Sabah ki dersimizin aynı saatte olmasından dolayı birlikte kalkıp hazırlandık ve kahvaltı için aşağıya indik. Ondan bundan konuştuk derken kalktık ve yola çıktık.
"Uzun zamandır okula gitmiyorum. Nasıl yetişeceğim bilmiyorum."
Yurdun bahçesinden çıkıp anayola girdikten sonra bana döndü. "Yetişirsin merak etme. Arkadaşlarından not falan alırsın. Olmadı hocalardan rica edersin. Ya da ben sana yardımcı olurum ne bileyim." Hafifçe gülümseyip kafamı salladım. Onun bana ders anlatacağı düşüncesiyle heyecanlanmıştım. Bir an önce herkesten not toplayıp çalışmaya başlamalıydım.

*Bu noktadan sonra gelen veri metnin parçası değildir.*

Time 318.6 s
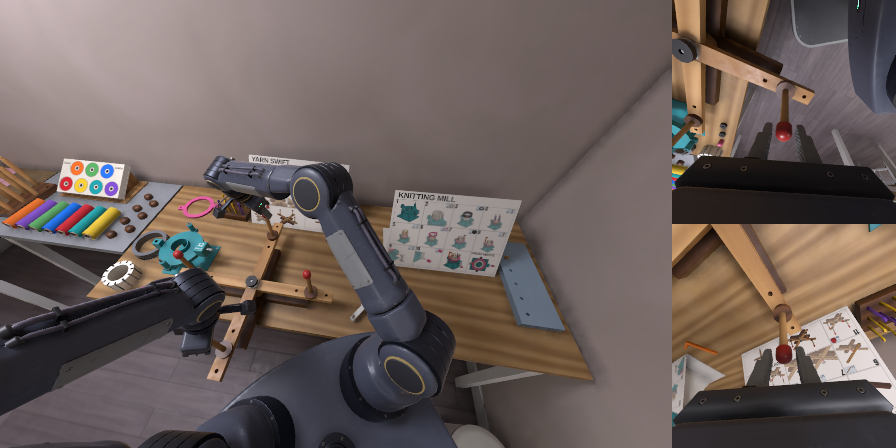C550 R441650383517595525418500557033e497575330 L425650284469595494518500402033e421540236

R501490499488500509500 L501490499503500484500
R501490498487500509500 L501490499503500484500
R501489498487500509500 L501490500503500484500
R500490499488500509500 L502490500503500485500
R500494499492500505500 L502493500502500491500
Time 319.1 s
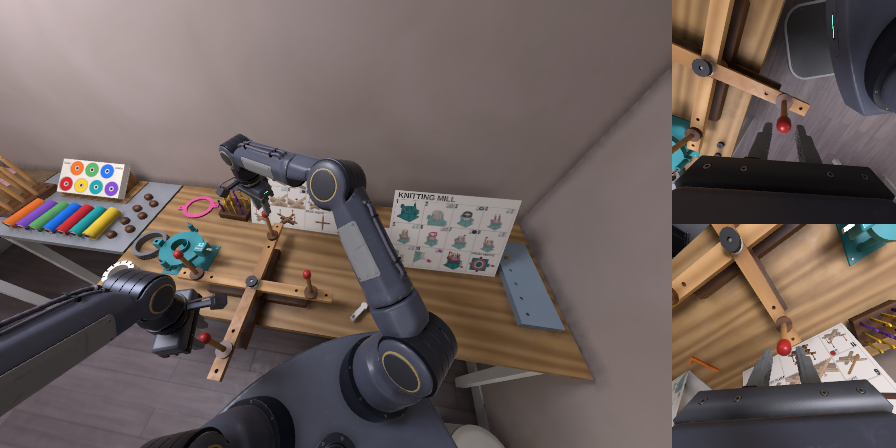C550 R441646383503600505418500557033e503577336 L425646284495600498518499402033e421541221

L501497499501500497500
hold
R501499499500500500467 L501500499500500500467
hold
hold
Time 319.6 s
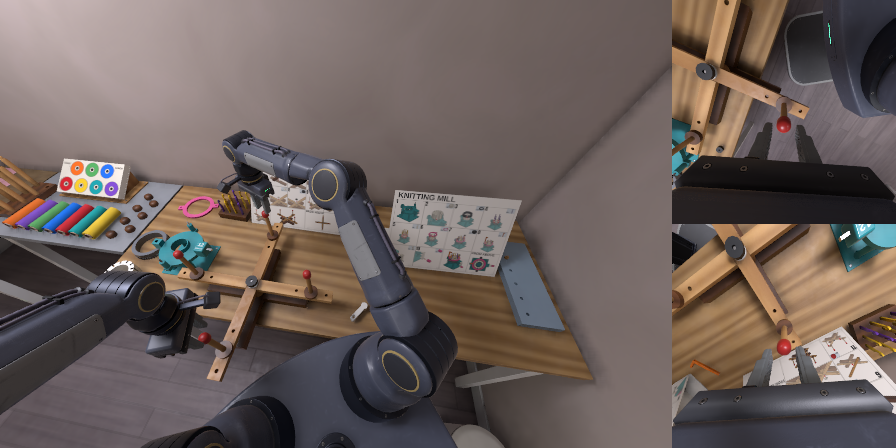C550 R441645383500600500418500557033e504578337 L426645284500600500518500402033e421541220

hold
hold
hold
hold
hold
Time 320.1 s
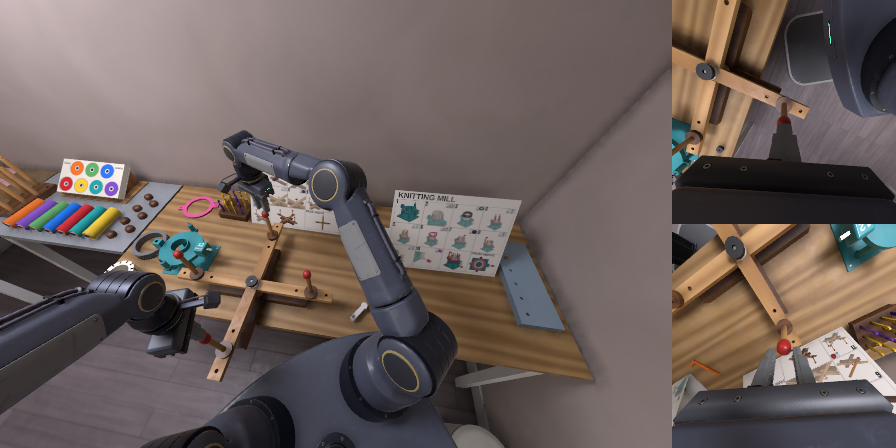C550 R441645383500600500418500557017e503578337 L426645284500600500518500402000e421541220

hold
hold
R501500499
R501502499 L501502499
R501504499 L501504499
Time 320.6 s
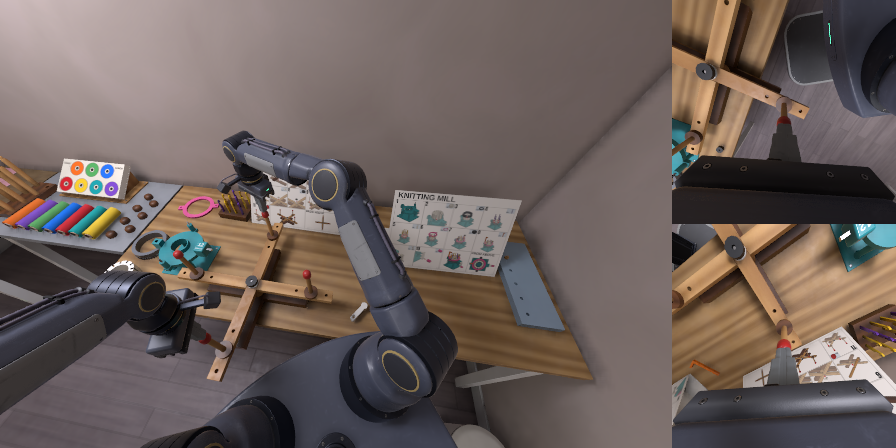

Gerçi, niye bu kadar heyecan yaptıysam. Koltukta rahatsızca kıpırdandıktan sonra ağzıma gelen şeyi sesli bir şekilde beyan ettim. "Tövbe tövbe."
"Efendim?" Mert bunu söylediğinde utançla kafamı sağa sola salladım. "Sevindim dedim," dediğimde güldü. Hangisi için güldü ki? Şu arada sırada sesli düşünme huyumdan bir şekilde vazgeçmem gerekiyor.
On dakika sonra okula varmıştık. Birlikte fakülteye doğru ilerlerken kısa diyolaglardan başka bir şey gerçekleşmemişti. Oysaki onunla daha çok şey konuşmak istiyordum. Bir de içeri girdiğimizde ayrılacağımız gerçeği vardı. "Bugün kaç dersin var?"
Bana bunu sorduğunda içimdeki oluşan mutlulukla cevap verdim. "Dört. Neden?""Tüh ya, benim iki dersim var. Çıkışlarımız yakın olsaydı bir yere gidip otururduk."
Kursağımda kalan hevesimle kafamı sallayıp yalandan gülümsedim. "Neyse, başka zaman yaparız artık." O da gülümseyip durdu ve bana döndü. "Ben bu tarafa gidiyorum." Gideceğimiz yerler farklı olduğu için orada ayrıldık ve bende sınıfıma doğru yürümeye başladım.
Ondan hiç uzaklaşmak, yanından ayrılmak istemiyordum. Bu hissettiklerimin bir açıklamasını bir türlü yapamıyordum. Ve bana yardımcı olacak kimseyi de tanımıyordum. Doğrusu ne yapacağımı da bilmiyordum. Ondan hoşlanma ihtimalim kaç?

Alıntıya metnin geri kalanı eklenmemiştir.